たとえば僕がふらりとジャズバーにでかけていって、ウィスキー片手にジャズの生演奏を聴きながらプログラムを書いたら、それは奏者に失礼というものだろうし、そこで落ち着いてプログラムが書けるとも思ない。奏者だけでなくジャズを楽しんでいる人全てに対して失礼と見做されるかもしれない。

ただ、それ以上に生演奏は情報が多すぎる。熱のこもった演奏に奏者の表情、幕間の挨拶。奏者通しで交わす目線。そして体に直接来るバイブレーション。それはそれで魅力的なのだが、そっちを楽しんでいたら自分が思考に集中するわけにはいかない。

集中してものごとを考える時には、左右2chに落とし込まれたくらいの情報量がちょうどいいのである。

僕にとって、ピュア・オーディオとは、カメラが持つ者のの想像力を刺激し、現実に新しい解釈を加えるのと同じように、気分を高揚させ、感覚を研ぎ澄まし、思考を加速させるための補助的な装置であって、もちろん時にはリラックスしたり純粋に音楽を楽しんだりすることもあるが、基本的には僕にとっての商売道具なのである。

要は、WH-1000XM5を手に入れたことによって、僕は自宅に限らず、どこにいても最高レベルに近い思考パフォーマンスを発揮できるようになるということだ。

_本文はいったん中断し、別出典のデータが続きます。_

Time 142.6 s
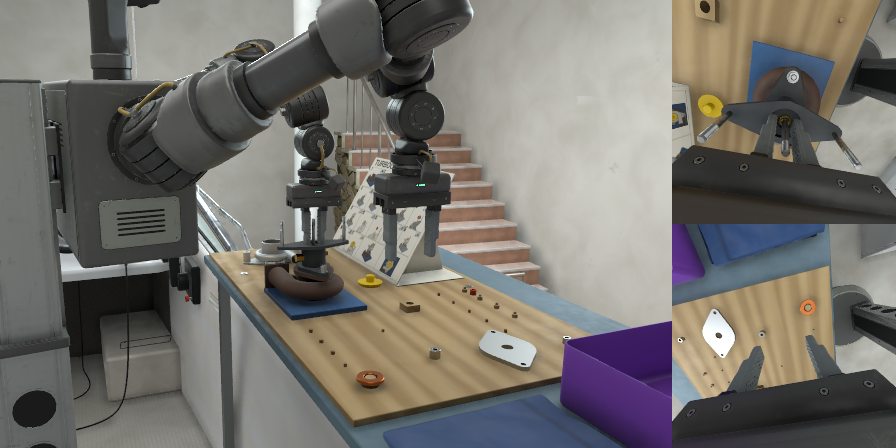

実際、WH-1000XM5を電車や飛行機の中で使ってみたが、これが驚くほどの静粛性を発揮していて、実に快適だった。以前、座席に付属していたノイズキャンセリングヘッドフォンに感動したことがあったが、WH-1000XM5の齎す静粛性は座席のアップグレード以上の価値がある。そう考えると、長距離の移動を前提とすれば、実質無料とさえ感じてしまう。

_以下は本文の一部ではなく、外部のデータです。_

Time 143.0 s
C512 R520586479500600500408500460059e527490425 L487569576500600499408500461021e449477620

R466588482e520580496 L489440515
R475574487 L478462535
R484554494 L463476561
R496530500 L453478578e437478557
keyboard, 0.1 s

機内食があまりおいしく感じられない理由は飛行機に乗っている時の独特な騒音にあるという説があって、実際、WH-1000XM5をつけたまま食事をしてみたが、日系航空会社の日本発便(は、美味しいんですよ基本的に)であるということを差し引いても、魚の煮汁や米の甘みといったものがより美味しく感じられた気がする。

旅の疲れを軽減させるのに、強力なノイズキャンセリングと高音質の両立が、これほどまでに効果的とは正直思わなかった。

騒音の機内でボタン一つで嘘のように静かになる快感、そしてその静寂の中で敢えて爆音にせず静かにコルトレーンを流すのは、ある種の背徳感にも似た喜びがある。

もしかして、そんなふうにオーディオを捉えるのは、ピュアというよりかなり不純、言って仕舞えば邪道の極みなのかもしれないが、ものの捉え方によってどんな解釈も可能なのがこのジャンルの魅力ではないかと思う。

とにかくWH-1000XM5。これから手放せない相棒になりそうだ。